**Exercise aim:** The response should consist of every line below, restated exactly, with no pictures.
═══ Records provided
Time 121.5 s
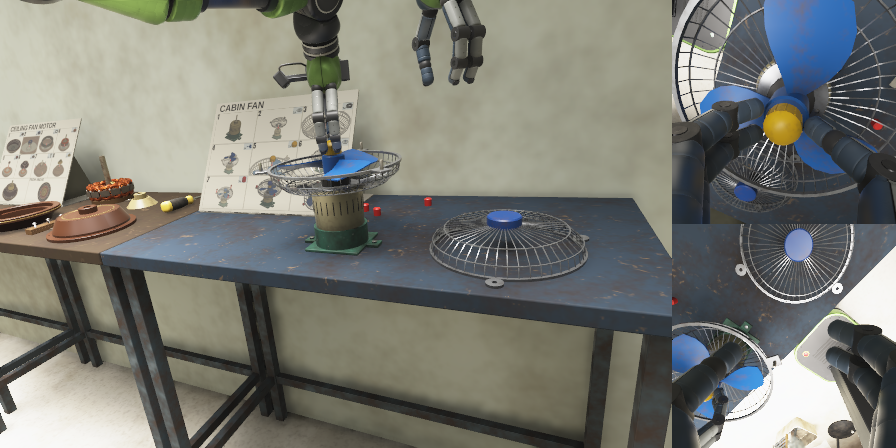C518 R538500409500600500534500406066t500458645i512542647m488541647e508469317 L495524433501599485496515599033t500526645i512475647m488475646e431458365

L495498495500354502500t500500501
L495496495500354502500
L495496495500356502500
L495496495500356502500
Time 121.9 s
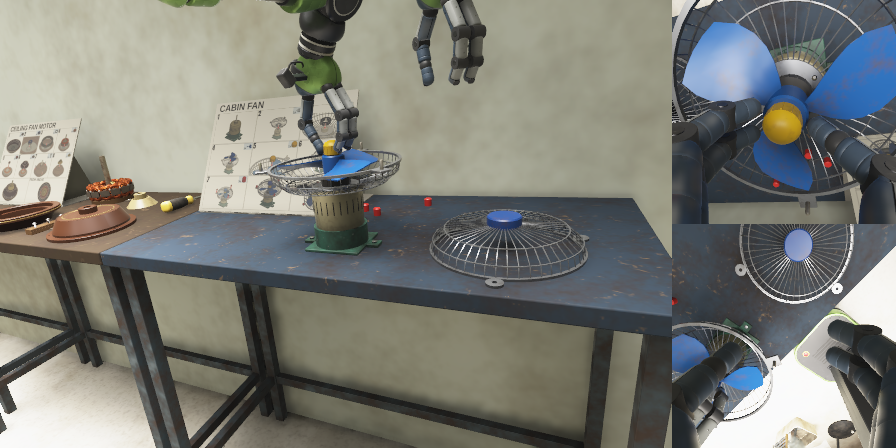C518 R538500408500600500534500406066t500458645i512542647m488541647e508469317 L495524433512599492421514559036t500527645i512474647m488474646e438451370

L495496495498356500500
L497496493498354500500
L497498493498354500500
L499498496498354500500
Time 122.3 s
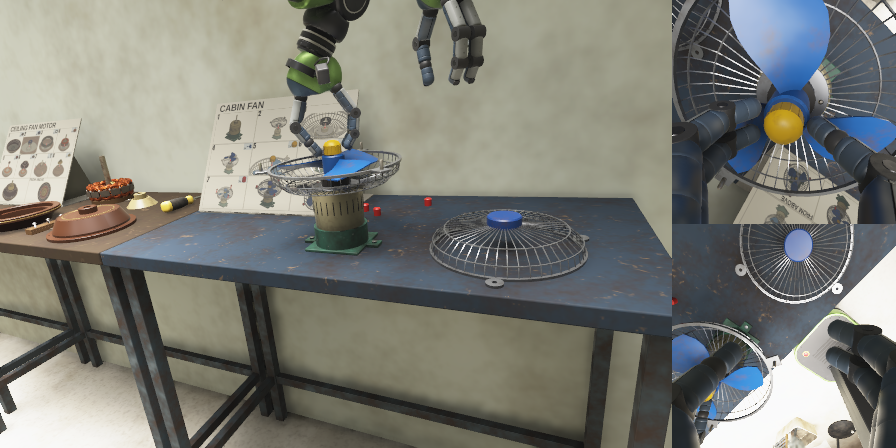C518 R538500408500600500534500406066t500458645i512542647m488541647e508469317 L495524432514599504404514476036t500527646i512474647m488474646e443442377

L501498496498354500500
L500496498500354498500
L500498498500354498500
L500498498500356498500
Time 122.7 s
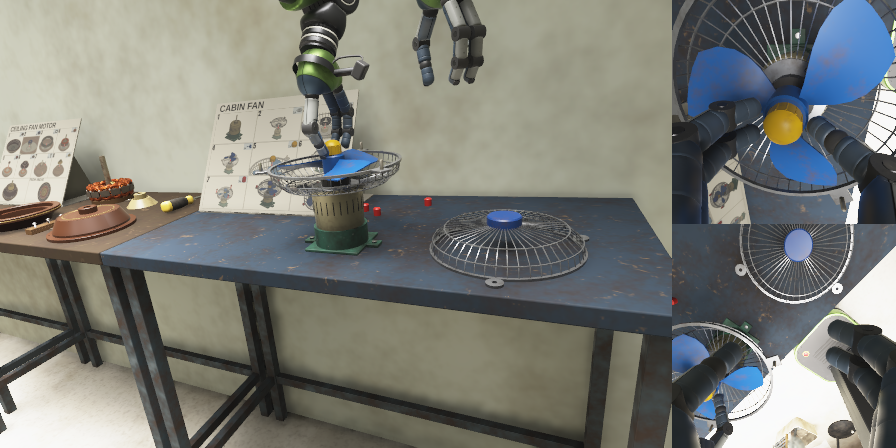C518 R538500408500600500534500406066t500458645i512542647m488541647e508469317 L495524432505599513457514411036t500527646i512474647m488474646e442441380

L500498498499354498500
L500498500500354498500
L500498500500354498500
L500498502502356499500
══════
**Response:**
Time 121.5 s
C518 R538500409500600500534500406066t500458645i512542647m488541647e508469317 L495524433501599485496515599033t500526645i512475647m488475646e431458365

L495498495500354502500t500500501
L495496495500354502500
L495496495500356502500
L495496495500356502500
Time 121.9 s
C518 R538500408500600500534500406066t500458645i512542647m488541647e508469317 L495524433512599492421514559036t500527645i512474647m488474646e438451370

L495496495498356500500
L497496493498354500500
L497498493498354500500
L499498496498354500500
Time 122.3 s
C518 R538500408500600500534500406066t500458645i512542647m488541647e508469317 L495524432514599504404514476036t500527646i512474647m488474646e443442377

L501498496498354500500
L500496498500354498500
L500498498500354498500
L500498498500356498500
Time 122.7 s
C518 R538500408500600500534500406066t500458645i512542647m488541647e508469317 L495524432505599513457514411036t500527646i512474647m488474646e442441380

L500498498499354498500
L500498500500354498500
L500498500500354498500
L500498502502356499500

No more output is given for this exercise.